This Month Marks the third anniversary of the terrorist attacks on the Pentagon and the World Trade Center. Since that time, the United States has countered with attacks in Iraq and Afghanistan in the hope that terrorism could be severely deterred.

While no further international terrorist attacks have occurred within the United States, fear of an attack has not abated. Constant raising and lowering of the threat level keeps the issue fresh in the public mind so that in many cases “men’s hearts are failing them for fear.”

Olympic security

In August 2004, the Olympics returned to Greece under intense security precautions. As reported by the Associated Press, Athens’ measures were unprecedented with the most complex planning ever. The cost was over four times that of the preceding Olympics in Sydney.

The security measures included an arsenal of Patriot missiles, AWACS planes, battleships, and 70,000 police officers.
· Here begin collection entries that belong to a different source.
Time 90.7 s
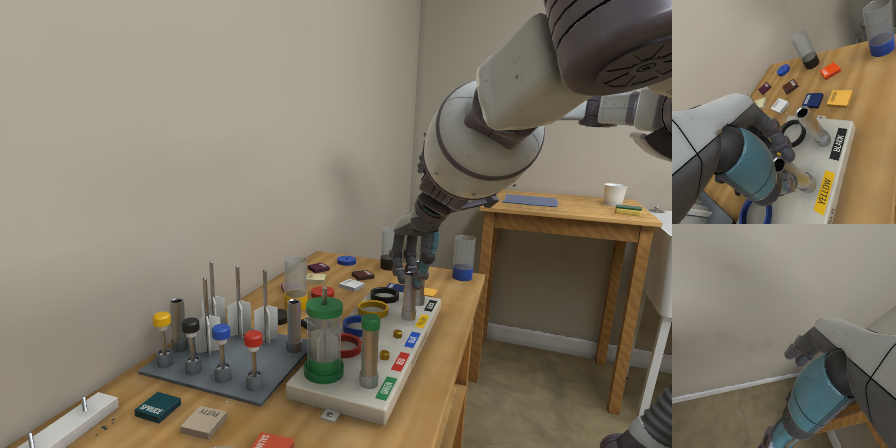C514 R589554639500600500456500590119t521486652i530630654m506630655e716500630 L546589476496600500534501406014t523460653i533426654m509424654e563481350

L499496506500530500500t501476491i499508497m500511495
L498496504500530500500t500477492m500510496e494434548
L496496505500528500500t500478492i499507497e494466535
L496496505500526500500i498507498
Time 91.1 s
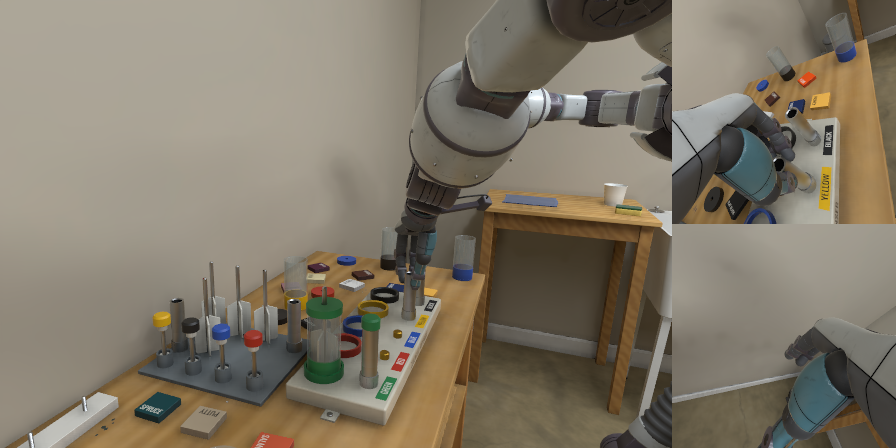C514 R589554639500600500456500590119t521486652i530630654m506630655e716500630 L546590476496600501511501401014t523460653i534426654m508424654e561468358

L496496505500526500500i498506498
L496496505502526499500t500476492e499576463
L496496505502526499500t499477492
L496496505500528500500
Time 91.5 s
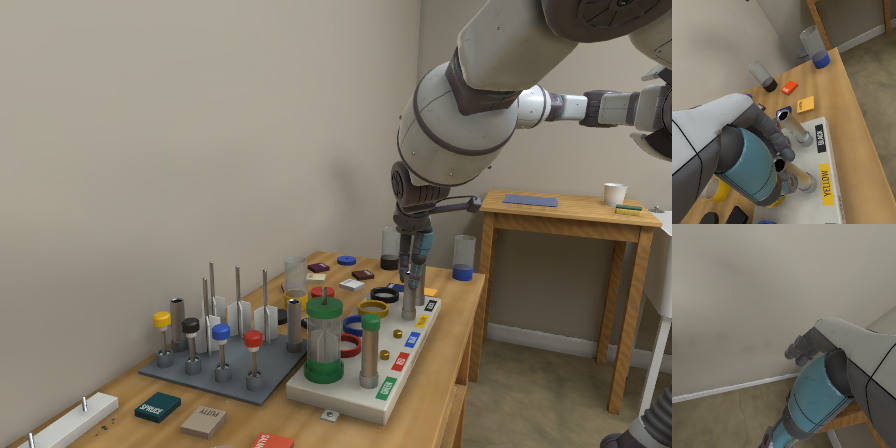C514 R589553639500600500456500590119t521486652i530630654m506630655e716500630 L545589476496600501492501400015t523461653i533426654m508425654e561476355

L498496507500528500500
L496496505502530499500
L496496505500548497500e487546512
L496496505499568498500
Security for the games was planned with the input of a newly formed international Olympic security advisory group, which includes members from the US, Britain, France, Spain, Germany, Israel, and Australia. NATO troops were used with a focus on coastline surveillance.

The computer networks controlling the Olympics security analyzed thousands of hidden cameras and microphones as well as dozens of languages for terrorist chatter. It also examined chemical sensors that picked up the first whiff of a biological attack, cameras that swiveled and zoomed at the sound of a gunshot, and a web of underwater cables and infrared cameras that detected the slightest threatening movement. The computer software for the systems cost more than $300-million and the corporation that designed the software claims it is the most complex system designed to date.

Terror alert

On March 1, 2003, approximately 180,000 personnel from 22 different organizations around the United States government became part of the new Department of Homeland Security — completing the largest government reorganization since the beginning of the Civil War. In the eighteen months of its existence, the department has had to expand its scope and reach in direct proportion to the imaginative minds of terrorists. At first the issue was airport and border security; today, however the department has expanded its safety net to include tourist attractions, helicopter trips, and many more locations and services.

During the first week of August, more than 1,000 computer disks were seized by British authorities during arrests of 12 suspected Al Qaeda operatives in England. The seized files are now being subjected to intensive analysis by British and American intelligence as they contain evidence of previously unknown terrorist planning activities in the United States.

A world-wide threat

There are few nations immune from terrorists, but the Middle East has suffered more terror attacks in the past three years than any other region in the world. During their rebuilding effort, Iraq has been devastated by countless car bombings, Israel has constructed a barrier in an attempt to thwart terror and even once immune Saudi Arabia has also been targeted.

Terrorism has become the modern way of “getting your message across.” This type of violence is recorded in Genesis as leading to the devastation of the flood: “The earth also was corrupt before God, and the earth was filled with violence” (Gen. 6:11). Christ expands upon this theme in Matthew 24 when he says, “But as the days of Noah were, so also will the coming of the Son of Man be” (Matt. 24:37).

The rise in terrorist activities is not only creating jobs for software developers and government agencies, it is also proclaiming from the hilltops that our Master’s return is near. Let us pray that it may come soon.